On exam02, I was all prepared for pointers and misleading questions (I thought). Instead, I got stuck on a question that had a very, very strange response: the question asked me to write a function to print out the alternative characters in a string, and gave examples of the desired command-line arguments and output. I tested my function by copying-and-pasting the examples of the question into my programme, and my function seemed largely correct, EXCEPT for two things:
a. my programme seemed to be inserting a bunch of unprintable characters, and
. there was this STRANGE apostrophe mark, which didn’t seem to be an ASCII character: it was rendered either as a strange character (like a ? in a hexagon), or when I added the apostrophe into my code logic, my code couldn’t compile. I went on a hunt for the ASCII-number equivalent for this apostrophe… I was stuck on that for a VERY long time, until eventually I failed.
I was chatting about it with my friends, and one of them (Nat) said “Oh! I know what you mean. I overcame that problem by ignoring the apostrophe: I just tested it with the normal single quote, and the code passed.” It turned out that my original code was actually correct. But because I had copied-and-pasted from the examples (Mr T told me never to do that), the feedback gave me the wrong impression that my code was not working. I was solving for a problem that I actually didn’t have, which caused me to fail the exam (sounds a lot like life, no?).
I’ll share more about my other learnings, based on my “successes”: the strategies and tips that worked well for me in the Piscine.
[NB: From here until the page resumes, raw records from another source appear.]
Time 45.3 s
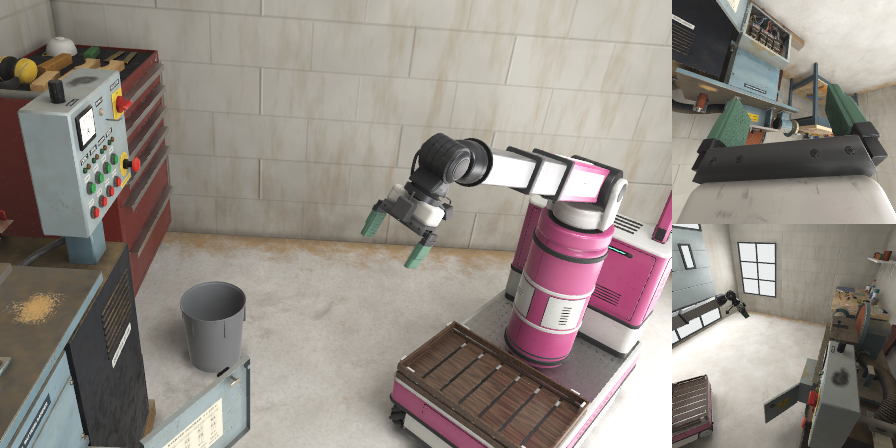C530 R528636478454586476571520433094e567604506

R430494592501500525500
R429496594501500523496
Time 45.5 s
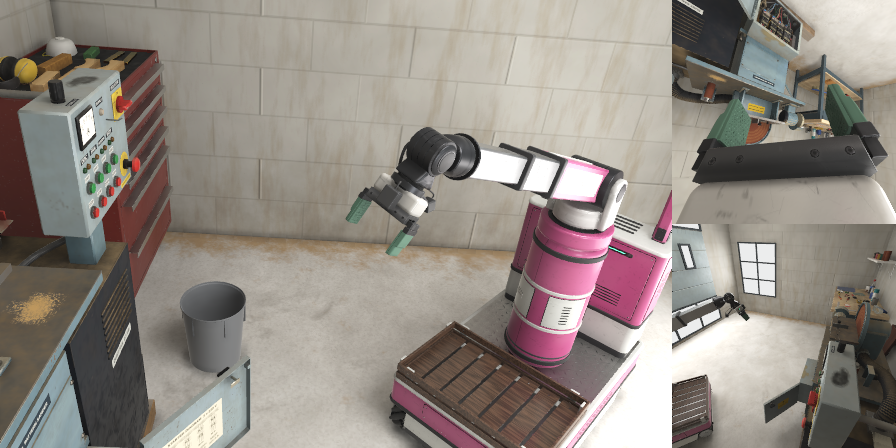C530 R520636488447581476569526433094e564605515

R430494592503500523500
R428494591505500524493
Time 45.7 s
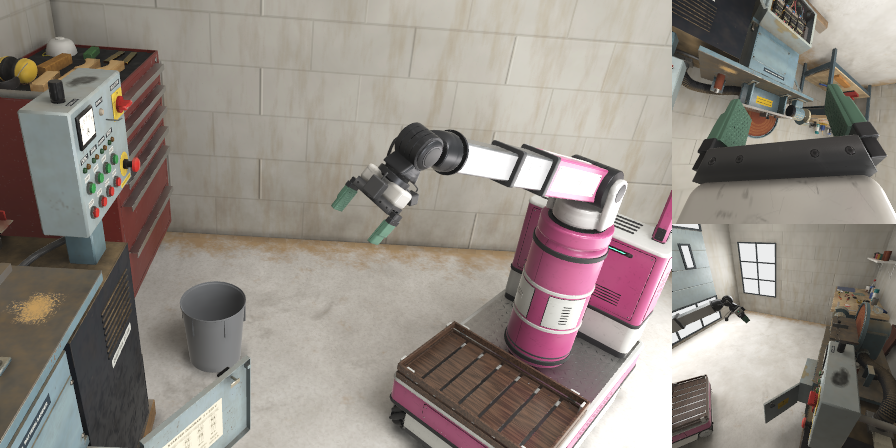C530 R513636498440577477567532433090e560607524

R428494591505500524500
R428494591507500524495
Q2: what was the biggest mistake you saw in your batch, which you would advise us against?
Nowadays, generative AI is a hot topic. The biggest mistake in learning which I saw around me, was an overreliance on AI for learning. Basically,people mistaking their ability to understand and to copy-and-paste answers from ChatGPT, for real learning.
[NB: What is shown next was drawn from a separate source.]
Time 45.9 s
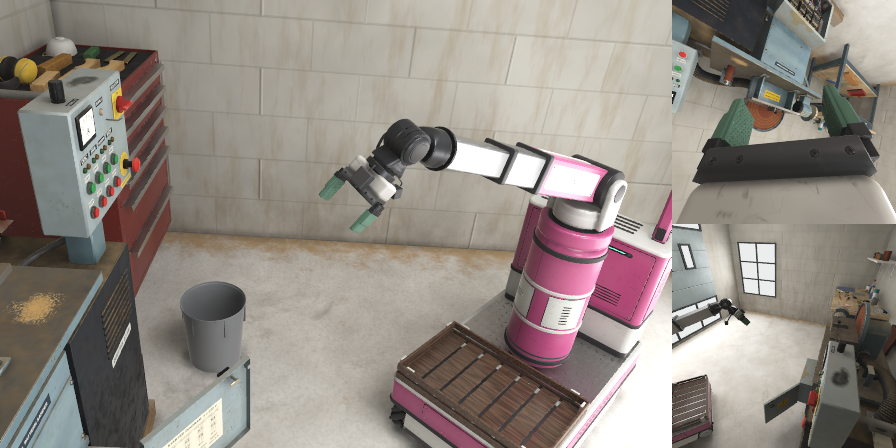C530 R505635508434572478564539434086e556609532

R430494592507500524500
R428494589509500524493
This was driven home one day, when one of my classmates (let’s call him V), suddenly asked Nick about how he learned. V shared that, until then, he had been copying and pasting the questions into ChatGPT, and then copying-and-pasting the answers into his programmes. That had been fine, and he was progressing with the modules until he realised that, actually, he didn’t really understand what he was doing at all. Nick was quite emphatic in telling him “no, you have to make sure you understand before you copy!” (and Nick himself would also kinda practice replicating the solution).
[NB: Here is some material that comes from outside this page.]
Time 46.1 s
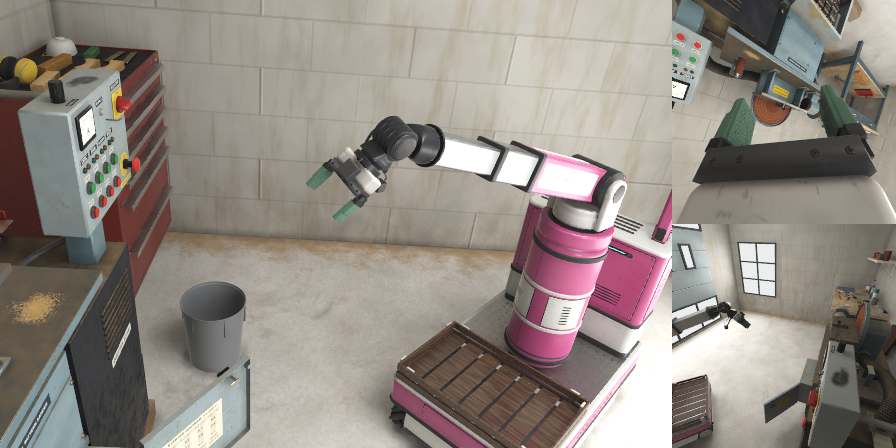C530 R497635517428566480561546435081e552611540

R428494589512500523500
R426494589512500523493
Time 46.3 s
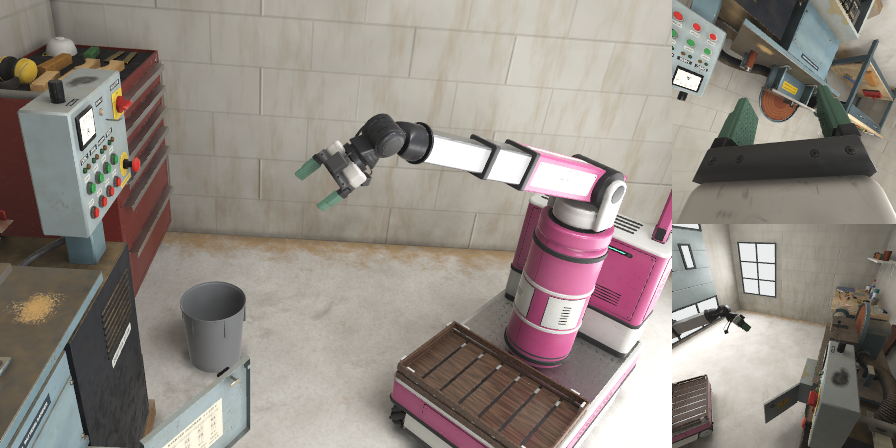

And I think that is why the 42 Singapore staff kept emphasizing that the exams are for us to test our understanding. While we have access to all resources (including ChatGPT) during our assignments, we have no access to these resources during our exams: all we are allowed are a pen, a piece of paper, and a water bottle.
I lucked out: prior to 42, I had finished the Learning how to Learn course, and it really emphasised the importance of drilling and practice, in order to shift your learning into long-term memory. So I was extremely wary about copying-and-pasting ChatGPT answers the way many of my younger classmates were doing, as I knew that was just cargo cult programming.
Done right, the 42 Piscine is actually a great way to really, REALLY drive mastery: like Launch School’s Mastery based learning approach, if you don’t pass A, you aren’t allowed to progress to B. But mastery is ultimately an individual choice, and the system also doesn’t allow you to spend an infinite time without penalty (you won’t get into the Piscine if you were just on C01 after 26 days!)